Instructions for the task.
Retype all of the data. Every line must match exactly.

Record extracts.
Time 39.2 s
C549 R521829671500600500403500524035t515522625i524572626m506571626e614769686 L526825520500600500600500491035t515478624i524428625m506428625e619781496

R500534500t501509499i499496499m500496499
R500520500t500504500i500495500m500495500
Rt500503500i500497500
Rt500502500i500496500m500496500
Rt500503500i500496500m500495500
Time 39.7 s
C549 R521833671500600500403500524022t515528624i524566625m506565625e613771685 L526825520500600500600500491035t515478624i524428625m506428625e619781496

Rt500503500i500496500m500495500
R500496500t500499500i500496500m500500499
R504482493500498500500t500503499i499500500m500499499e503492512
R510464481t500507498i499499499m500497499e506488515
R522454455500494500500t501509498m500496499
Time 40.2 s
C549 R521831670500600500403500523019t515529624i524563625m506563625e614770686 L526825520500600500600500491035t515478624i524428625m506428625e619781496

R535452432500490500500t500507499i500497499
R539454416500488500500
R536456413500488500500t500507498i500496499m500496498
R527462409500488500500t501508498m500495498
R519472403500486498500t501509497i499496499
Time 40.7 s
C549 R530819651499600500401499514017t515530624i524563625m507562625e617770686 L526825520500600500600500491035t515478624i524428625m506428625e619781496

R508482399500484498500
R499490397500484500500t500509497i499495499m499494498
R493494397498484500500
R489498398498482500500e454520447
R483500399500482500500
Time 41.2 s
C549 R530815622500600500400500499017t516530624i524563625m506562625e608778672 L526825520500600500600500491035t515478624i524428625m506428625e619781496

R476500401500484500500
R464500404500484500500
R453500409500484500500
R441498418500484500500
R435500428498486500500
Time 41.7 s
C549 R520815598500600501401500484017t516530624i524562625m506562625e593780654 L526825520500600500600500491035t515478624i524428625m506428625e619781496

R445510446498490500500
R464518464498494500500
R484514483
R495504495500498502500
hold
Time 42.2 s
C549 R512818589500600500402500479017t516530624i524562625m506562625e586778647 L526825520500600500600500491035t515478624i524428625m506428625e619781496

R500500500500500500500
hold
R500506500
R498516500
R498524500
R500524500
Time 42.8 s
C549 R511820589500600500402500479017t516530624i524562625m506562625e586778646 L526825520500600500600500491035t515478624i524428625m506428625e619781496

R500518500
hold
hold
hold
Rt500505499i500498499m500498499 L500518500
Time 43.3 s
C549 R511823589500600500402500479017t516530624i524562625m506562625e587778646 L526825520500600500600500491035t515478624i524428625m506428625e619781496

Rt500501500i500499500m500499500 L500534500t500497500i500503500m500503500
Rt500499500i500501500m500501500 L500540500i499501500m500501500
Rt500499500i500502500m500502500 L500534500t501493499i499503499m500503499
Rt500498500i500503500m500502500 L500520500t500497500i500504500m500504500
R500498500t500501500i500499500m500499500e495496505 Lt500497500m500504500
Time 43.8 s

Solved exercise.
Time 39.2 s
C549 R521829671500600500403500524035t515522625i524572626m506571626e614769686 L526825520500600500600500491035t515478624i524428625m506428625e619781496

R500534500t501509499i499496499m500496499
R500520500t500504500i500495500m500495500
Rt500503500i500497500
Rt500502500i500496500m500496500
Rt500503500i500496500m500495500
Time 39.7 s
C549 R521833671500600500403500524022t515528624i524566625m506565625e613771685 L526825520500600500600500491035t515478624i524428625m506428625e619781496

Rt500503500i500496500m500495500
R500496500t500499500i500496500m500500499
R504482493500498500500t500503499i499500500m500499499e503492512
R510464481t500507498i499499499m500497499e506488515
R522454455500494500500t501509498m500496499
Time 40.2 s
C549 R521831670500600500403500523019t515529624i524563625m506563625e614770686 L526825520500600500600500491035t515478624i524428625m506428625e619781496

R535452432500490500500t500507499i500497499
R539454416500488500500
R536456413500488500500t500507498i500496499m500496498
R527462409500488500500t501508498m500495498
R519472403500486498500t501509497i499496499
Time 40.7 s
C549 R530819651499600500401499514017t515530624i524563625m507562625e617770686 L526825520500600500600500491035t515478624i524428625m506428625e619781496

R508482399500484498500
R499490397500484500500t500509497i499495499m499494498
R493494397498484500500
R489498398498482500500e454520447
R483500399500482500500
Time 41.2 s
C549 R530815622500600500400500499017t516530624i524563625m506562625e608778672 L526825520500600500600500491035t515478624i524428625m506428625e619781496

R476500401500484500500
R464500404500484500500
R453500409500484500500
R441498418500484500500
R435500428498486500500
Time 41.7 s
C549 R520815598500600501401500484017t516530624i524562625m506562625e593780654 L526825520500600500600500491035t515478624i524428625m506428625e619781496

R445510446498490500500
R464518464498494500500
R484514483
R495504495500498502500
hold
Time 42.2 s
C549 R512818589500600500402500479017t516530624i524562625m506562625e586778647 L526825520500600500600500491035t515478624i524428625m506428625e619781496

R500500500500500500500
hold
R500506500
R498516500
R498524500
R500524500
Time 42.8 s
C549 R511820589500600500402500479017t516530624i524562625m506562625e586778646 L526825520500600500600500491035t515478624i524428625m506428625e619781496

R500518500
hold
hold
hold
Rt500505499i500498499m500498499 L500518500
Time 43.3 s
C549 R511823589500600500402500479017t516530624i524562625m506562625e587778646 L526825520500600500600500491035t515478624i524428625m506428625e619781496

Rt500501500i500499500m500499500 L500534500t500497500i500503500m500503500
Rt500499500i500501500m500501500 L500540500i499501500m500501500
Rt500499500i500502500m500502500 L500534500t501493499i499503499m500503499
Rt500498500i500503500m500502500 L500520500t500497500i500504500m500504500
R500498500t500501500i500499500m500499500e495496505 Lt500497500m500504500
Time 43.8 s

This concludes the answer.